Geneviève Lajoie | Journal de Québec

Simon Clark

Privé d’école depuis la rentrée scolaire, un jeune autiste de 8 ans aura sa place dans une classe spécialisée rapidement, assure Jean-François Roberge, qui a mandaté son sous-ministre pour intervenir auprès de la commission scolaire.

En juin dernier, Félix Bissonnette Desormeaux a été diagnostiqué d’un trouble du spectre de l’autisme. Le jeune garçon n’est pas retourné sur les bancs d’école depuis maintenant cinq mois, faute de place dans une classe spéciale, a révélé Le Journal.

«(Sa mère) peut s’attendre à se faire appeler par sa commission scolaire. Est-ce (qu’il aura une place dans les prochains) jours ou (dans les prochaines) semaines? Je souhaite que ce soit (dans les prochains) jours. Il faut trouver le local, il faut trouver le professionnel qui va s’en occuper, mais c’est clair que la commission scolaire a l’obligation d’accueillir ce jeune-là et de répondre à ses besoins», a affirmé le ministre de l’Éducation, en entrevue avec notre Bureau parlementaire.

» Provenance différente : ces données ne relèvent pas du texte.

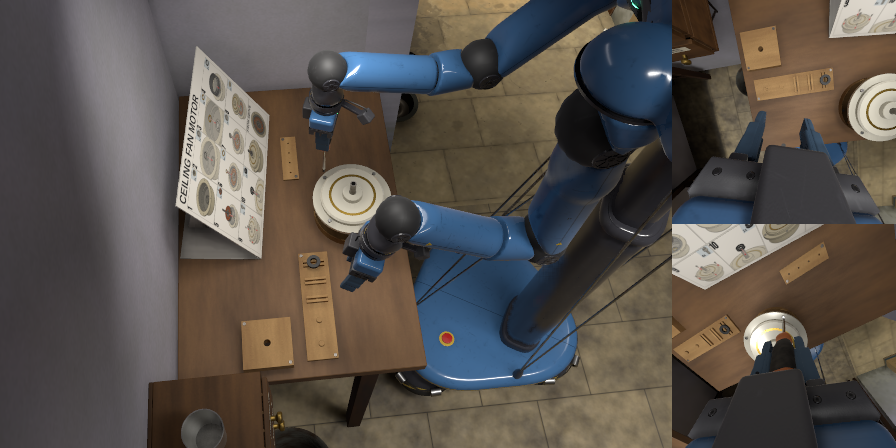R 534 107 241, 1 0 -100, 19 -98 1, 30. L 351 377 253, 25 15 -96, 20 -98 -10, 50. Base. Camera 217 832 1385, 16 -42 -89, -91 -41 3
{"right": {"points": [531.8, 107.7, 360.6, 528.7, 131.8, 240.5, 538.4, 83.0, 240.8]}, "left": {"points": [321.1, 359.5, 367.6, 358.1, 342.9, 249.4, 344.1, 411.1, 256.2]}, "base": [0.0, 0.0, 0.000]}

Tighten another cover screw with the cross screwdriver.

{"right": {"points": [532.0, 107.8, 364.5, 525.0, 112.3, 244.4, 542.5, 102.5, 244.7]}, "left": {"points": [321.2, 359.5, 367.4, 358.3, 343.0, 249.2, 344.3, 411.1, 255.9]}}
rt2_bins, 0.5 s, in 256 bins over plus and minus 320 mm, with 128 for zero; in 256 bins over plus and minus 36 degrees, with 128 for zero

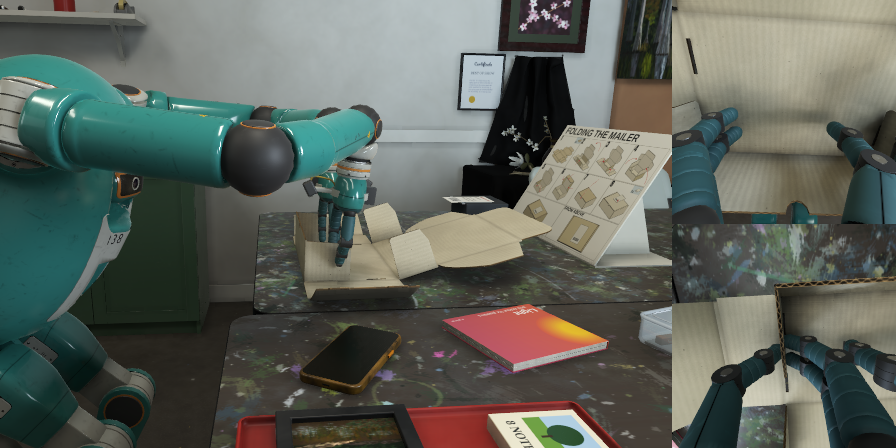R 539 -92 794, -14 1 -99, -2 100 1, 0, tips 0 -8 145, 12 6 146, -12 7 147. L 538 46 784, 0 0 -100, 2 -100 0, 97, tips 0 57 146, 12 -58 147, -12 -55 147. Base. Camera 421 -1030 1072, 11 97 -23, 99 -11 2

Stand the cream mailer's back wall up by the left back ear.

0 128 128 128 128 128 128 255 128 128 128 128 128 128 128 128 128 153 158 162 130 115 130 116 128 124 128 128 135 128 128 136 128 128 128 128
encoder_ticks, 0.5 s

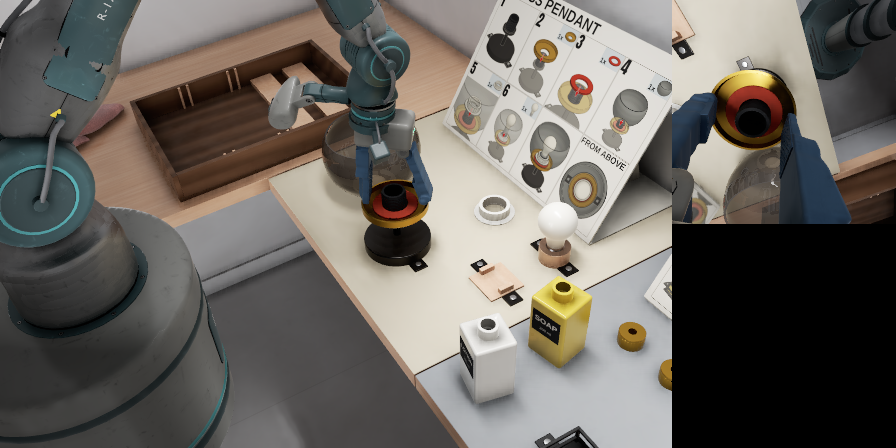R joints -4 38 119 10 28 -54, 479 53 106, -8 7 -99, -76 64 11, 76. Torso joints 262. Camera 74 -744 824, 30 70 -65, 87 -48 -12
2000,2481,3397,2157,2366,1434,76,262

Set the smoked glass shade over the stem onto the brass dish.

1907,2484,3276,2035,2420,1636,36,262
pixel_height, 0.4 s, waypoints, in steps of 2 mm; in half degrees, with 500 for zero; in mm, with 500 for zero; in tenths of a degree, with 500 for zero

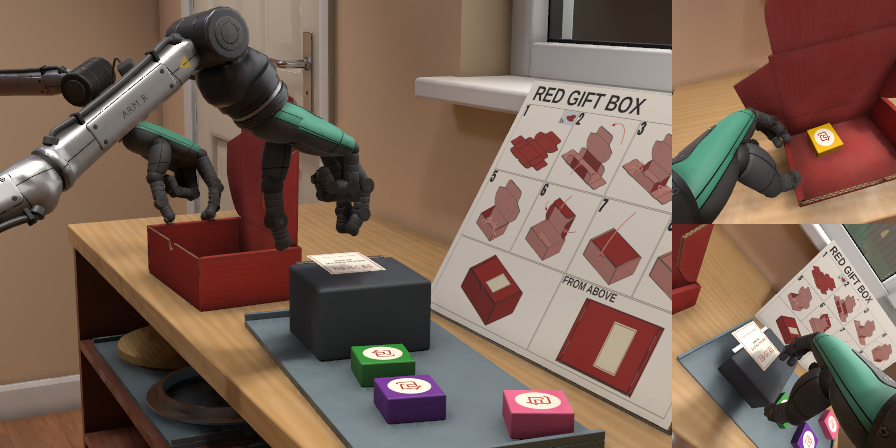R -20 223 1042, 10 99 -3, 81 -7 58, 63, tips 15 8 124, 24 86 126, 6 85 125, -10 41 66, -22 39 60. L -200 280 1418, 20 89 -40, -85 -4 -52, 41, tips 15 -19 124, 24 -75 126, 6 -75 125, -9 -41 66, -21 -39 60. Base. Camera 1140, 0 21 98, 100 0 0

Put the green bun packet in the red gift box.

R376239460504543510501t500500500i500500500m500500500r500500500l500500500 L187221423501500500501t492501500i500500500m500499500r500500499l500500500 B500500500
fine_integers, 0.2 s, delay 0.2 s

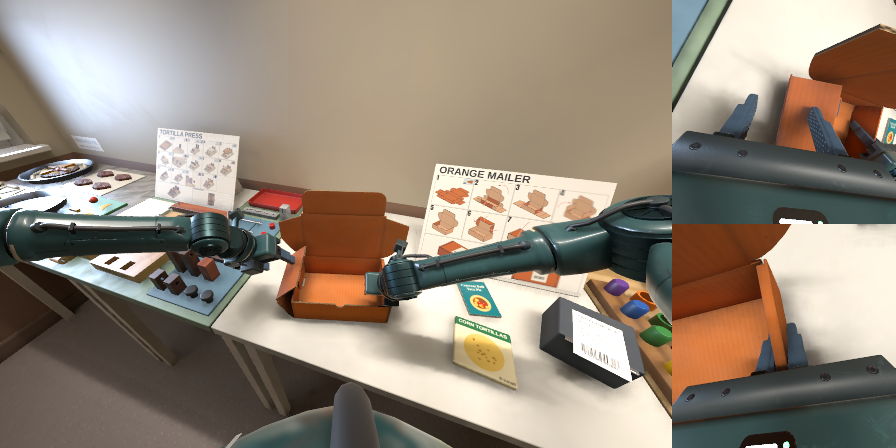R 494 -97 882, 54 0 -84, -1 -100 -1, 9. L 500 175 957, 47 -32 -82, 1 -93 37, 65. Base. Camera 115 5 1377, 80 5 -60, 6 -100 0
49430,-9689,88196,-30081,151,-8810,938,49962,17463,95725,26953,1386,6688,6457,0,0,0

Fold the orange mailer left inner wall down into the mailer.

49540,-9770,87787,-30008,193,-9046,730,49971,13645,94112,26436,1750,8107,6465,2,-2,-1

Jean-François Roberge juge cette situation «totalement inacceptable». Il dit avoir pris personnellement connaissance du dossier et en avoir parlé avec son sous-ministre, qui contactera la direction générale de la Commission scolaire de la Capitale pour lui rappeler son obligation de scolariser «tous les jeunes», peu importe leurs besoins.

«C’est sûr qu’il faut trouver une classe pour ce petit garçon-là», insiste le ministre. Il n’accepte pas la raison invoquée par la commission scolaire, à savoir que les groupes adaptés sont complets cette année.

«Ce n’est absolument pas une excuse. Si les groupes sont complets, il faut en ouvrir d’autres. On ne peut pas dire à un enfant, désolé, on n’a pas de place pour toi, voyons! Ce n’est pas acceptable!».

Les moyens financiers sont là

Selon Jean-François Roberge, le réseau de l’Éducation a les moyens de répondre aux besoins de ce jeune garçon de 8 ans, et des autres enfants qui ont des besoins particuliers.

«On a rajouté plus de 20 millions $ dans le budget de mars 2019 exprès pour ça. 20 millions $ juste pour ouvrir des classes spécialisées pour des enfants qui ne peuvent pas aller dans une classe régulière même avec des professionnels, dit-il. Je suis convaincu qu’il y a les ressources financières pour accueillir ce jeune-là et les autres, et on va aider la commission scolaire à s’en souvenir».

Hausse des diagnostics

On note une augmentation importante des diagnostics du spectre de l’autisme depuis quelques années.

Le ministre de l’Éducation assure que son gouvernement sera au rendez-vous pour répondre aux besoins des enfants qui vivent avec ce trouble.

«On ne se défilera pas parce qu’il y a plus d’enfants qui ont plus de besoins. On va organiser les services pour répondre aux besoins des familles et des enfants».